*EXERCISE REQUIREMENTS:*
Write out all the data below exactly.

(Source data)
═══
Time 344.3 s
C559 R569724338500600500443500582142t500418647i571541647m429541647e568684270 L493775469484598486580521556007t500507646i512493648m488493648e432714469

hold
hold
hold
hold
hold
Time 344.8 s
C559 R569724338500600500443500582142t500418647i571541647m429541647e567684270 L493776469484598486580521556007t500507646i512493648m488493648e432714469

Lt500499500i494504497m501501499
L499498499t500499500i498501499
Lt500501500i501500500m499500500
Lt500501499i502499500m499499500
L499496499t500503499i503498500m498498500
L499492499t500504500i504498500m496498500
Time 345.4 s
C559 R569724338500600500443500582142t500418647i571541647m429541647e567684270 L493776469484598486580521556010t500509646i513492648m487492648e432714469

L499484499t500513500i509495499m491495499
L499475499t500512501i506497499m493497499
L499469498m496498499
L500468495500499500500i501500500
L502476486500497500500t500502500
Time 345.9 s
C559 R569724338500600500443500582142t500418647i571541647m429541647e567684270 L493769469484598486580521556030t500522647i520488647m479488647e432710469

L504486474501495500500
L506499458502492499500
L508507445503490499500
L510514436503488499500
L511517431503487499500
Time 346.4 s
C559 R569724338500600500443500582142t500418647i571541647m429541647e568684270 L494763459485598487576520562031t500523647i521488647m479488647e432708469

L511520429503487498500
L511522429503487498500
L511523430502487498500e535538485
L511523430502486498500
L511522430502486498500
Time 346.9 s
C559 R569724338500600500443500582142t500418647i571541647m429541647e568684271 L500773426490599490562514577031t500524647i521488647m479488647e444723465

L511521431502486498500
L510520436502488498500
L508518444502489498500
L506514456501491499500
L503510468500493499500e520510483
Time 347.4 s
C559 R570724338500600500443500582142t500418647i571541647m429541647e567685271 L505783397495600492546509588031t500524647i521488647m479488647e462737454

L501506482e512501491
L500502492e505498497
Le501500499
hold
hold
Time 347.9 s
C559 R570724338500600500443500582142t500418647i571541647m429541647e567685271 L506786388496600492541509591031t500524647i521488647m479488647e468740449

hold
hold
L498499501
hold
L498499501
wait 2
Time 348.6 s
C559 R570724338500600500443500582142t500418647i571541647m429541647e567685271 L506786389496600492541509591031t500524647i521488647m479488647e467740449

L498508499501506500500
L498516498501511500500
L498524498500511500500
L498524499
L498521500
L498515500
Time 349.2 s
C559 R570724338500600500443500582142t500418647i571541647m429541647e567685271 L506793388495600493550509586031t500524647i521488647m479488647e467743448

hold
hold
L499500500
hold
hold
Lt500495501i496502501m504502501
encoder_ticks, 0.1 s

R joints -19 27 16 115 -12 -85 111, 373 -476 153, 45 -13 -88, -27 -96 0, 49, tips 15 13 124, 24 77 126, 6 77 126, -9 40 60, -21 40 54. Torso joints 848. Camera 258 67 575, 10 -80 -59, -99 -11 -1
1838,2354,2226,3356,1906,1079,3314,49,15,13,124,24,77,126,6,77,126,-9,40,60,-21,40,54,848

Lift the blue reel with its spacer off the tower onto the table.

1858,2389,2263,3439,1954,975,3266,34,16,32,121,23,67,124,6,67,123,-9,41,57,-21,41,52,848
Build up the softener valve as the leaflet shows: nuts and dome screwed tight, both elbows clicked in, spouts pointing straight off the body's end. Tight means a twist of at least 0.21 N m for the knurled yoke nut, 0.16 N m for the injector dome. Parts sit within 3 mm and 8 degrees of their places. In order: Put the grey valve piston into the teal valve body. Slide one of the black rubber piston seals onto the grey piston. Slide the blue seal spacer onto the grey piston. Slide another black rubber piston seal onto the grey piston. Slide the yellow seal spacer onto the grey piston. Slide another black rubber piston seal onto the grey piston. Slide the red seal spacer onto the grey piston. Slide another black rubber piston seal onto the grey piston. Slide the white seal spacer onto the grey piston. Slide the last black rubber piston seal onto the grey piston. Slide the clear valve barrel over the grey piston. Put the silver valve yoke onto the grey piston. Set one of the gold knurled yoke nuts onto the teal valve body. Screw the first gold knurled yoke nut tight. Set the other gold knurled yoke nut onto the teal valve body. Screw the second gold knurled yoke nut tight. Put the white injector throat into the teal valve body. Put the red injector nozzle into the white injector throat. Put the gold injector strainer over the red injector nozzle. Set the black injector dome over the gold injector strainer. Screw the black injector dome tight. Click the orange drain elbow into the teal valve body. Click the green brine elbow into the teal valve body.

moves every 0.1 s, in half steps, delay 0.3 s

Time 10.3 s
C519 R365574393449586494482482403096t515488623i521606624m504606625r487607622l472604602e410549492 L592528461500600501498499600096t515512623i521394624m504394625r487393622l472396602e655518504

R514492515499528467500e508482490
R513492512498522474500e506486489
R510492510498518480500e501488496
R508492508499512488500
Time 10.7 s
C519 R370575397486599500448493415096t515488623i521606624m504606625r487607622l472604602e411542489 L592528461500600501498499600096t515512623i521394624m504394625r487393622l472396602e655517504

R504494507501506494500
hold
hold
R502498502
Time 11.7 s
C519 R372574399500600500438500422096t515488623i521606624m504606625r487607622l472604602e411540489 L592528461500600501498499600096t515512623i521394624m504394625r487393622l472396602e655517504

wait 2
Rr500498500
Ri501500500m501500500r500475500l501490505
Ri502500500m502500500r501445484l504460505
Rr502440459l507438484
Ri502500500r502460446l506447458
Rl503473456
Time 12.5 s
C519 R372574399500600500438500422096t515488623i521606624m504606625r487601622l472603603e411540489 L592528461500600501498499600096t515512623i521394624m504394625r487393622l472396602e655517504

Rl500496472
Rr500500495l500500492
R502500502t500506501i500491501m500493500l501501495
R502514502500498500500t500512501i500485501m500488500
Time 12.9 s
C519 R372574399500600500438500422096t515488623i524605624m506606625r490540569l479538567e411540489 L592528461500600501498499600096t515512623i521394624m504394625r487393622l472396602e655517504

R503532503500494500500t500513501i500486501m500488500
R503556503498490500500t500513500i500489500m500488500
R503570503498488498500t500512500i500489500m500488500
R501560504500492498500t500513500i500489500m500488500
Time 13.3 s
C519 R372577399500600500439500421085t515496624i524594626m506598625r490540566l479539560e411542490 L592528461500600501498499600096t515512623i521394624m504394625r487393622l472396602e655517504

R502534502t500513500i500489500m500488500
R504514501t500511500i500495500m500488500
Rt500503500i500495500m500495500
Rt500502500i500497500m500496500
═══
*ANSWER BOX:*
Time 344.3 s
C559 R569724338500600500443500582142t500418647i571541647m429541647e568684270 L493775469484598486580521556007t500507646i512493648m488493648e432714469

hold
hold
hold
hold
hold
Time 344.8 s
C559 R569724338500600500443500582142t500418647i571541647m429541647e567684270 L493776469484598486580521556007t500507646i512493648m488493648e432714469

Lt500499500i494504497m501501499
L499498499t500499500i498501499
Lt500501500i501500500m499500500
Lt500501499i502499500m499499500
L499496499t500503499i503498500m498498500
L499492499t500504500i504498500m496498500
Time 345.4 s
C559 R569724338500600500443500582142t500418647i571541647m429541647e567684270 L493776469484598486580521556010t500509646i513492648m487492648e432714469

L499484499t500513500i509495499m491495499
L499475499t500512501i506497499m493497499
L499469498m496498499
L500468495500499500500i501500500
L502476486500497500500t500502500
Time 345.9 s
C559 R569724338500600500443500582142t500418647i571541647m429541647e567684270 L493769469484598486580521556030t500522647i520488647m479488647e432710469

L504486474501495500500
L506499458502492499500
L508507445503490499500
L510514436503488499500
L511517431503487499500
Time 346.4 s
C559 R569724338500600500443500582142t500418647i571541647m429541647e568684270 L494763459485598487576520562031t500523647i521488647m479488647e432708469

L511520429503487498500
L511522429503487498500
L511523430502487498500e535538485
L511523430502486498500
L511522430502486498500
Time 346.9 s
C559 R569724338500600500443500582142t500418647i571541647m429541647e568684271 L500773426490599490562514577031t500524647i521488647m479488647e444723465

L511521431502486498500
L510520436502488498500
L508518444502489498500
L506514456501491499500
L503510468500493499500e520510483
Time 347.4 s
C559 R570724338500600500443500582142t500418647i571541647m429541647e567685271 L505783397495600492546509588031t500524647i521488647m479488647e462737454

L501506482e512501491
L500502492e505498497
Le501500499
hold
hold
Time 347.9 s
C559 R570724338500600500443500582142t500418647i571541647m429541647e567685271 L506786388496600492541509591031t500524647i521488647m479488647e468740449

hold
hold
L498499501
hold
L498499501
wait 2
Time 348.6 s
C559 R570724338500600500443500582142t500418647i571541647m429541647e567685271 L506786389496600492541509591031t500524647i521488647m479488647e467740449

L498508499501506500500
L498516498501511500500
L498524498500511500500
L498524499
L498521500
L498515500
Time 349.2 s
C559 R570724338500600500443500582142t500418647i571541647m429541647e567685271 L506793388495600493550509586031t500524647i521488647m479488647e467743448

hold
hold
L499500500
hold
hold
Lt500495501i496502501m504502501
encoder_ticks, 0.1 s

R joints -19 27 16 115 -12 -85 111, 373 -476 153, 45 -13 -88, -27 -96 0, 49, tips 15 13 124, 24 77 126, 6 77 126, -9 40 60, -21 40 54. Torso joints 848. Camera 258 67 575, 10 -80 -59, -99 -11 -1
1838,2354,2226,3356,1906,1079,3314,49,15,13,124,24,77,126,6,77,126,-9,40,60,-21,40,54,848

Lift the blue reel with its spacer off the tower onto the table.

1858,2389,2263,3439,1954,975,3266,34,16,32,121,23,67,124,6,67,123,-9,41,57,-21,41,52,848
Build up the softener valve as the leaflet shows: nuts and dome screwed tight, both elbows clicked in, spouts pointing straight off the body's end. Tight means a twist of at least 0.21 N m for the knurled yoke nut, 0.16 N m for the injector dome. Parts sit within 3 mm and 8 degrees of their places. In order: Put the grey valve piston into the teal valve body. Slide one of the black rubber piston seals onto the grey piston. Slide the blue seal spacer onto the grey piston. Slide another black rubber piston seal onto the grey piston. Slide the yellow seal spacer onto the grey piston. Slide another black rubber piston seal onto the grey piston. Slide the red seal spacer onto the grey piston. Slide another black rubber piston seal onto the grey piston. Slide the white seal spacer onto the grey piston. Slide the last black rubber piston seal onto the grey piston. Slide the clear valve barrel over the grey piston. Put the silver valve yoke onto the grey piston. Set one of the gold knurled yoke nuts onto the teal valve body. Screw the first gold knurled yoke nut tight. Set the other gold knurled yoke nut onto the teal valve body. Screw the second gold knurled yoke nut tight. Put the white injector throat into the teal valve body. Put the red injector nozzle into the white injector throat. Put the gold injector strainer over the red injector nozzle. Set the black injector dome over the gold injector strainer. Screw the black injector dome tight. Click the orange drain elbow into the teal valve body. Click the green brine elbow into the teal valve body.

moves every 0.1 s, in half steps, delay 0.3 s

Time 10.3 s
C519 R365574393449586494482482403096t515488623i521606624m504606625r487607622l472604602e410549492 L592528461500600501498499600096t515512623i521394624m504394625r487393622l472396602e655518504

R514492515499528467500e508482490
R513492512498522474500e506486489
R510492510498518480500e501488496
R508492508499512488500
Time 10.7 s
C519 R370575397486599500448493415096t515488623i521606624m504606625r487607622l472604602e411542489 L592528461500600501498499600096t515512623i521394624m504394625r487393622l472396602e655517504

R504494507501506494500
hold
hold
R502498502
Time 11.7 s
C519 R372574399500600500438500422096t515488623i521606624m504606625r487607622l472604602e411540489 L592528461500600501498499600096t515512623i521394624m504394625r487393622l472396602e655517504

wait 2
Rr500498500
Ri501500500m501500500r500475500l501490505
Ri502500500m502500500r501445484l504460505
Rr502440459l507438484
Ri502500500r502460446l506447458
Rl503473456
Time 12.5 s
C519 R372574399500600500438500422096t515488623i521606624m504606625r487601622l472603603e411540489 L592528461500600501498499600096t515512623i521394624m504394625r487393622l472396602e655517504

Rl500496472
Rr500500495l500500492
R502500502t500506501i500491501m500493500l501501495
R502514502500498500500t500512501i500485501m500488500
Time 12.9 s
C519 R372574399500600500438500422096t515488623i524605624m506606625r490540569l479538567e411540489 L592528461500600501498499600096t515512623i521394624m504394625r487393622l472396602e655517504

R503532503500494500500t500513501i500486501m500488500
R503556503498490500500t500513500i500489500m500488500
R503570503498488498500t500512500i500489500m500488500
R501560504500492498500t500513500i500489500m500488500
Time 13.3 s
C519 R372577399500600500439500421085t515496624i524594626m506598625r490540566l479539560e411542490 L592528461500600501498499600096t515512623i521394624m504394625r487393622l472396602e655517504

R502534502t500513500i500489500m500488500
R504514501t500511500i500495500m500488500
Rt500503500i500495500m500495500
Rt500502500i500497500m500496500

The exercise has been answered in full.